By World Healthcare Journal-
With a little practice, there are many easy tests to quickly tell the difference between pyrite, fool’s gold, and gold.
Filtering out bid opportunities with value from those of less value is no different. These simple tests are referred to as selectivity.
Selectivity processes are the opportunity to align the future contract portfolio with an organisation’s business plan. It’s the difference between doing lots of stuff and being focused. The former is characterised by metrics about numbers of EOIs and tenders submitted, the latter by success rates and the quality of contracts secured.
When tender opportunities are originated there is a natural tendency to focus on the positives, to focus on the customer’s ambition, to focus on the technical characteristics, to focus on big headline revenue values. Such characteristics are important in selectivity. However, they are all on the opportunity side of the risk and opportunity equation.
If there is a genuinely strong customer relationship, factual information should be available to make a balanced assessment between risk and opportunity. Customers promote projects, therefore opportunity level information is more readily available. Information on risks is less readily obtained. Gaining it requires a depth of relationship, especially with decision-makers in a procuring organisation.
It is often argued that the information can’t be obtained as the customer can’t disclose commercially sensitive information. This may well be correct. However, most customers will provide information in ranges. Such ranges are sufficient for selectivity processes. In fact, information with spurious levels of accuracy raises questions about data validity. It is about tests of materiality rather than absolute data values.
Assessing the opportunity
The opportunity criteria are also worthy of validation. Is the contract value a maximum value, including potential future works. What is the core value that will be the contract sum? Is the core value at the level of a prime, or relevant to the scope being tendered for? Is the core value per year, for the initial contract term or does it include assumptions about contract extensions?
The revenue line is headline-grabbing. Business sustainability is driven by cash and profit. What is the payment risk? What is the currency and exchange rate risk? Are there multiple bidders with competitive tensions suppressing margins and stressing risk appetite?
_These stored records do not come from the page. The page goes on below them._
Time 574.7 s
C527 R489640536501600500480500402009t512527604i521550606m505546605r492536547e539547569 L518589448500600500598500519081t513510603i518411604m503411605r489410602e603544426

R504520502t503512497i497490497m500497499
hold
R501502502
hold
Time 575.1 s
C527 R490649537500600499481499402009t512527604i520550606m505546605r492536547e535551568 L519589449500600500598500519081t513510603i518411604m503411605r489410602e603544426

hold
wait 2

Even the technical understanding of an opportunity should be checked. An asset management opportunity could be everything from a financial portfolio, through strategic built environment asset management; to a maintenance service. In segments such as digital health, there is even more opportunity for a lack of alignment between customer need and bidder offers.
For tendering in international markets additional factors may be relevant. Factors such as economic outlook and political stability, anti-corruption indices, human rights indices.
Timing of when the opportunity is expected to enter contract is also important. Dates often slip by months and even years. The impact is on bid costs, on resource allocation and on revenues, cash and profit flowing later in the business plan period. There are a number of tests of reasonableness that can be used to establish the robustness of dates. These also include whether entering contract is dependent on securing funding and/or financing, rather than it already being in place.
And of course, there is the cost of tendering for the opportunity - both the financial and opportunity costs.
Firstly, much of this information will be needed to support a high-quality tender response. Secondly, a well-structured selectivity matrix will be based on structured data sets, with as many data fields self-populating as possible. For example, entering the country for an opportunity can, using lookup tables, self-populate: political, economic, anti-corruption and a number of other metrics.
Selectivity matrices can be used to assess a range of risk and opportunity metrics. Algorithms that are calibrated to the tendering organisations, business plans and risk profile generate broad assessments of: Definitely Bid, Definitely No Bid, and Needs Consideration.
The algorithm calibration should not result in the majority of assessments resulting in ‘Needs Consideration’. There is a strong case for the algorithm not being visible to users, to remove bias from the data set. Also, the calibration should be reviewed regularly to update it based on the current position against the business plan.
Selectivity matrices need to form part of a disciplined selectivity process. The discipline should not tolerate No Bids being pursued on a “by exception” basis. No Bid means no bid.
Neither should selectivity be seen as an assessment at a single point in time. Rather a series of Gateways, with increasing depth to data sets being used for the assessment.
The principles of selectivity apply regardless of scale. Modest opportunities can carry disproportionate levels of risk. Levels of risk can be organisationally destabilising. Going back to the gold analogy, it is as important to distinguish between small pieces of fool’s gold and actual gold as it is between large nuggets of both.
For many things in life, the attractive external appearance of something is not a reliable indication of its true nature. The same is true for tender opportunities. Robust, factually-based, selectivity processes are an essential business tool that increase the probability of successful tenders being the business equivalent of gold.